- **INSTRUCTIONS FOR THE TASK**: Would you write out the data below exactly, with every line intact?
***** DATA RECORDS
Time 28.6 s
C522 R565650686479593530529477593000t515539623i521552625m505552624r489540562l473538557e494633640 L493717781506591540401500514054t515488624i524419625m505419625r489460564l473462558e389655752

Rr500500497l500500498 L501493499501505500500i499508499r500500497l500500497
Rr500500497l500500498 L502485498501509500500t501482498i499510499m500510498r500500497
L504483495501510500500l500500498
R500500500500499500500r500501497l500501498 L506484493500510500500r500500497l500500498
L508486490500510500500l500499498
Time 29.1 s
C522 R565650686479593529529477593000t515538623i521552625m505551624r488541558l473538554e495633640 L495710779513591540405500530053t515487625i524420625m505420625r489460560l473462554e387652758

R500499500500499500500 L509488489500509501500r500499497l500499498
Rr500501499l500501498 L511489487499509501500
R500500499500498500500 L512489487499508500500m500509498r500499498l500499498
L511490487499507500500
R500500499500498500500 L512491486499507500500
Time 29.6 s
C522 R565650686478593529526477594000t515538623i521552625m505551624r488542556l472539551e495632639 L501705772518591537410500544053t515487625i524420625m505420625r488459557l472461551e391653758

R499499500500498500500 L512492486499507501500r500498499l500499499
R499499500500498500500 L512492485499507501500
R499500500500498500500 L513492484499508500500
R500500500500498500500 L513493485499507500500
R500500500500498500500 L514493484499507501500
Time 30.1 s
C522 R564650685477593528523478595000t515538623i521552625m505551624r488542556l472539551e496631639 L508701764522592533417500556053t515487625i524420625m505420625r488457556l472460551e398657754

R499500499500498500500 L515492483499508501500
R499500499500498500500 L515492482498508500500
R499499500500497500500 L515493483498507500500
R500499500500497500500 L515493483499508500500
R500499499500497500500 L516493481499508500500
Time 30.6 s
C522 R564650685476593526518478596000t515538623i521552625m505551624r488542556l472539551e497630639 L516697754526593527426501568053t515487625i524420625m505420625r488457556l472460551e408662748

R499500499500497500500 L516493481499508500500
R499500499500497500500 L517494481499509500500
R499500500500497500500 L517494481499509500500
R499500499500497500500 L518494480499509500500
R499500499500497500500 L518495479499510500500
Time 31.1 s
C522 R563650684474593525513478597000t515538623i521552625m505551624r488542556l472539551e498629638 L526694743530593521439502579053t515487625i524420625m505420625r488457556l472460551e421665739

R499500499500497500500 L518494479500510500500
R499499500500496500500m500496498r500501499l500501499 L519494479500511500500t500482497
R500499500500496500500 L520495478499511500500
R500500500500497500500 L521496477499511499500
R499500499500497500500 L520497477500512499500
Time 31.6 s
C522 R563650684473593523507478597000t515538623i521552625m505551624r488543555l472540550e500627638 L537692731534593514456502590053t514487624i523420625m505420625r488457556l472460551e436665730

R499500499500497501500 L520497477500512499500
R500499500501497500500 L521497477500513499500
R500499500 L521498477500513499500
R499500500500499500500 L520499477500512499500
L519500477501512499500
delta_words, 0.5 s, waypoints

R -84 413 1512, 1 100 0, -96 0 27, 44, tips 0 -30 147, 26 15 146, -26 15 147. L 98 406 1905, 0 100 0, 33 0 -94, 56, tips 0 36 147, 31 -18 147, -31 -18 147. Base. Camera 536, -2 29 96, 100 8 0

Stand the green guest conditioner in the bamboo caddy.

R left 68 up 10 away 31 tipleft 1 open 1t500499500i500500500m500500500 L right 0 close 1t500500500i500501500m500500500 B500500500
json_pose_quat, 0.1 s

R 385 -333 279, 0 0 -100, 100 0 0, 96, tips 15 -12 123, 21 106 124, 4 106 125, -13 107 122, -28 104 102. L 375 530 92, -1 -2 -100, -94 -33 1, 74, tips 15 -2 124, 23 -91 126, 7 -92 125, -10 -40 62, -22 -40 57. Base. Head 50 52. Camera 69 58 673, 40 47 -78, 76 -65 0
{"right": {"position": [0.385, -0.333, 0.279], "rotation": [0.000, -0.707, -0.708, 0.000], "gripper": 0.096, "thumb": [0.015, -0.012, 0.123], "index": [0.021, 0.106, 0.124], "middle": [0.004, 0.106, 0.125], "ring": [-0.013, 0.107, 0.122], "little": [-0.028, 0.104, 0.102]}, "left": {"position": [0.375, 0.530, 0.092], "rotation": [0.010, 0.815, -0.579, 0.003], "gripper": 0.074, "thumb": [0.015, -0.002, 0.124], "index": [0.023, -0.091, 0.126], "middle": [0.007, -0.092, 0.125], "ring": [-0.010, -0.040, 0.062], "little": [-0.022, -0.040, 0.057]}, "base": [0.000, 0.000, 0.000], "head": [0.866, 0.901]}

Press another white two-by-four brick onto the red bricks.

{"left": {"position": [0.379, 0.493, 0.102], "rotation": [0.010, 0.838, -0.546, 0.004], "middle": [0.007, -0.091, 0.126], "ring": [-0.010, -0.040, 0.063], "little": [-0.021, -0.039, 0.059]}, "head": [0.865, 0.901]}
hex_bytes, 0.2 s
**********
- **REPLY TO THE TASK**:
Time 28.6 s
C522 R565650686479593530529477593000t515539623i521552625m505552624r489540562l473538557e494633640 L493717781506591540401500514054t515488624i524419625m505419625r489460564l473462558e389655752

Rr500500497l500500498 L501493499501505500500i499508499r500500497l500500497
Rr500500497l500500498 L502485498501509500500t501482498i499510499m500510498r500500497
L504483495501510500500l500500498
R500500500500499500500r500501497l500501498 L506484493500510500500r500500497l500500498
L508486490500510500500l500499498
Time 29.1 s
C522 R565650686479593529529477593000t515538623i521552625m505551624r488541558l473538554e495633640 L495710779513591540405500530053t515487625i524420625m505420625r489460560l473462554e387652758

R500499500500499500500 L509488489500509501500r500499497l500499498
Rr500501499l500501498 L511489487499509501500
R500500499500498500500 L512489487499508500500m500509498r500499498l500499498
L511490487499507500500
R500500499500498500500 L512491486499507500500
Time 29.6 s
C522 R565650686478593529526477594000t515538623i521552625m505551624r488542556l472539551e495632639 L501705772518591537410500544053t515487625i524420625m505420625r488459557l472461551e391653758

R499499500500498500500 L512492486499507501500r500498499l500499499
R499499500500498500500 L512492485499507501500
R499500500500498500500 L513492484499508500500
R500500500500498500500 L513493485499507500500
R500500500500498500500 L514493484499507501500
Time 30.1 s
C522 R564650685477593528523478595000t515538623i521552625m505551624r488542556l472539551e496631639 L508701764522592533417500556053t515487625i524420625m505420625r488457556l472460551e398657754

R499500499500498500500 L515492483499508501500
R499500499500498500500 L515492482498508500500
R499499500500497500500 L515493483498507500500
R500499500500497500500 L515493483499508500500
R500499499500497500500 L516493481499508500500
Time 30.6 s
C522 R564650685476593526518478596000t515538623i521552625m505551624r488542556l472539551e497630639 L516697754526593527426501568053t515487625i524420625m505420625r488457556l472460551e408662748

R499500499500497500500 L516493481499508500500
R499500499500497500500 L517494481499509500500
R499500500500497500500 L517494481499509500500
R499500499500497500500 L518494480499509500500
R499500499500497500500 L518495479499510500500
Time 31.1 s
C522 R563650684474593525513478597000t515538623i521552625m505551624r488542556l472539551e498629638 L526694743530593521439502579053t515487625i524420625m505420625r488457556l472460551e421665739

R499500499500497500500 L518494479500510500500
R499499500500496500500m500496498r500501499l500501499 L519494479500511500500t500482497
R500499500500496500500 L520495478499511500500
R500500500500497500500 L521496477499511499500
R499500499500497500500 L520497477500512499500
Time 31.6 s
C522 R563650684473593523507478597000t515538623i521552625m505551624r488543555l472540550e500627638 L537692731534593514456502590053t514487624i523420625m505420625r488457556l472460551e436665730

R499500499500497501500 L520497477500512499500
R500499500501497500500 L521497477500513499500
R500499500 L521498477500513499500
R499500500500499500500 L520499477500512499500
L519500477501512499500
delta_words, 0.5 s, waypoints

R -84 413 1512, 1 100 0, -96 0 27, 44, tips 0 -30 147, 26 15 146, -26 15 147. L 98 406 1905, 0 100 0, 33 0 -94, 56, tips 0 36 147, 31 -18 147, -31 -18 147. Base. Camera 536, -2 29 96, 100 8 0

Stand the green guest conditioner in the bamboo caddy.

R left 68 up 10 away 31 tipleft 1 open 1t500499500i500500500m500500500 L right 0 close 1t500500500i500501500m500500500 B500500500
json_pose_quat, 0.1 s

R 385 -333 279, 0 0 -100, 100 0 0, 96, tips 15 -12 123, 21 106 124, 4 106 125, -13 107 122, -28 104 102. L 375 530 92, -1 -2 -100, -94 -33 1, 74, tips 15 -2 124, 23 -91 126, 7 -92 125, -10 -40 62, -22 -40 57. Base. Head 50 52. Camera 69 58 673, 40 47 -78, 76 -65 0
{"right": {"position": [0.385, -0.333, 0.279], "rotation": [0.000, -0.707, -0.708, 0.000], "gripper": 0.096, "thumb": [0.015, -0.012, 0.123], "index": [0.021, 0.106, 0.124], "middle": [0.004, 0.106, 0.125], "ring": [-0.013, 0.107, 0.122], "little": [-0.028, 0.104, 0.102]}, "left": {"position": [0.375, 0.530, 0.092], "rotation": [0.010, 0.815, -0.579, 0.003], "gripper": 0.074, "thumb": [0.015, -0.002, 0.124], "index": [0.023, -0.091, 0.126], "middle": [0.007, -0.092, 0.125], "ring": [-0.010, -0.040, 0.062], "little": [-0.022, -0.040, 0.057]}, "base": [0.000, 0.000, 0.000], "head": [0.866, 0.901]}

Press another white two-by-four brick onto the red bricks.

{"left": {"position": [0.379, 0.493, 0.102], "rotation": [0.010, 0.838, -0.546, 0.004], "middle": [0.007, -0.091, 0.126], "ring": [-0.010, -0.040, 0.063], "little": [-0.021, -0.039, 0.059]}, "head": [0.865, 0.901]}
hex_bytes, 0.2 s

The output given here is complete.